The Learning-MNL model

In this notebook we use choice-learn implementation of the L-MNL model (from the paper Enhance Discrete Choice Models with Representation Learning) to obtain the same results as presented by the authors.

# Install necessary requirements

# If you run this notebook on Google Colab, or in standalone mode, you need to install the required packages.
# Uncomment the following lines:

# !pip install choice-learn

# If you run the notebook within the GitHub repository, you need to run the following lines, that can skipped otherwise:
import os
import sys

sys.path.append("../../")

import os

os.environ["CUDA_VISIBLE_DEVICES"] = ""

import numpy as np
import pandas as pd

from choice_learn.datasets import load_swissmetro
from choice_learn.data import ChoiceDataset

test_df = pd.read_csv("https://raw.githubusercontent.com/BSifringer/EnhancedDCM/refs/heads/master/ready_example/swissmetro_paper/swissmetro_test.dat", sep="\t")
train_df = pd.read_csv("https://raw.githubusercontent.com/BSifringer/EnhancedDCM/refs/heads/master/ready_example/swissmetro_paper/swissmetro_train.dat", sep="\t")

test_df.head()

train_df.head()

# Preprocessing the dataset

test_df = test_df.loc[test_df.CAR_AV == 1]
test_df = test_df.loc[test_df.SM_AV == 1]
test_df = test_df.loc[test_df.TRAIN_AV == 1]

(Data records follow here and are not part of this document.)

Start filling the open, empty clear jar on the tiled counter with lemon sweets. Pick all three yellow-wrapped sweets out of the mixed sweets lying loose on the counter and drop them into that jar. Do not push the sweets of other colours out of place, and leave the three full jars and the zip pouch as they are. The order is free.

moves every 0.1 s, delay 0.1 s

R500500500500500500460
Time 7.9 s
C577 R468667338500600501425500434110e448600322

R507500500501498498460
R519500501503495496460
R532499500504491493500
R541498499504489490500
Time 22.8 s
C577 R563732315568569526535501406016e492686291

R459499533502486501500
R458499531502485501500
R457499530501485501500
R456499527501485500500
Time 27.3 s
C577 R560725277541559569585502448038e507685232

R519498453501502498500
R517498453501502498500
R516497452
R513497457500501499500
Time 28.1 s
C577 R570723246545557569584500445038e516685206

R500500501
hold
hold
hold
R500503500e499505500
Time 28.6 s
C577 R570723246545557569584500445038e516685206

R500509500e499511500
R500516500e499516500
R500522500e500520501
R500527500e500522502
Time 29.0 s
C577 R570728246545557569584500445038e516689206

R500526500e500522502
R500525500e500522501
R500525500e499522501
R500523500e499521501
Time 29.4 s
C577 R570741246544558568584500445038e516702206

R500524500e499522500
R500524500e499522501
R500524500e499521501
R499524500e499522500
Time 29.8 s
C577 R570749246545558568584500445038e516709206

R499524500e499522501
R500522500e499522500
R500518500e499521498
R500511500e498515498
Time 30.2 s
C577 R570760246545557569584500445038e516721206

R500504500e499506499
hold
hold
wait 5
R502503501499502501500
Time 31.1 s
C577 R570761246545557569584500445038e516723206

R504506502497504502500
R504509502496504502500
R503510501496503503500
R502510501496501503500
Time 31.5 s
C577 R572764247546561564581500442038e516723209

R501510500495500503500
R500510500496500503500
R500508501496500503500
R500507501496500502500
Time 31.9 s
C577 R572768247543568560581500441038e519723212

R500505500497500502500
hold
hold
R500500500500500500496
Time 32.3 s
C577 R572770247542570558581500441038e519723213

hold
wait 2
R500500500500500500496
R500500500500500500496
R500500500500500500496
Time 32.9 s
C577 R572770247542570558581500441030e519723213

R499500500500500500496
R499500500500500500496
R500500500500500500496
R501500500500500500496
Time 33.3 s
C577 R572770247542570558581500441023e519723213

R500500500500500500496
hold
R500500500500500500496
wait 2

train_df = train_df.loc[train_df.CAR_AV == 1]
train_df = train_df.loc[train_df.SM_AV == 1]
train_df = train_df.loc[train_df.TRAIN_AV == 1]

# Normalizing values by 100
train_df[["TRAIN_TT", "SM_TT", "CAR_TT"]] = (
    train_df[["TRAIN_TT", "SM_TT", "CAR_TT"]] / 100.0
)

train_df[["TRAIN_HE", "SM_HE"]] = (
    train_df[["TRAIN_HE", "SM_HE"]] / 100.0
)

train_df["train_free_ticket"] = train_df.apply(
    lambda row: (row["GA"] == 1).astype(int), axis=1
)
train_df["sm_free_ticket"] = train_df.apply(
    lambda row: (row["GA"] == 1).astype(int), axis=1
)

train_df["TRAIN_travel_cost"] = train_df.apply(
    lambda row: (row["TRAIN_CO"] * (1 - row["train_free_ticket"])) / 100, axis=1
)
train_df["SM_travel_cost"] = train_df.apply(
    lambda row: (row["SM_CO"] * (1 - row["sm_free_ticket"])) / 100, axis=1
)
train_df["CAR_travel_cost"] = train_df.apply(lambda row: row["CAR_CO"] / 100, axis=1)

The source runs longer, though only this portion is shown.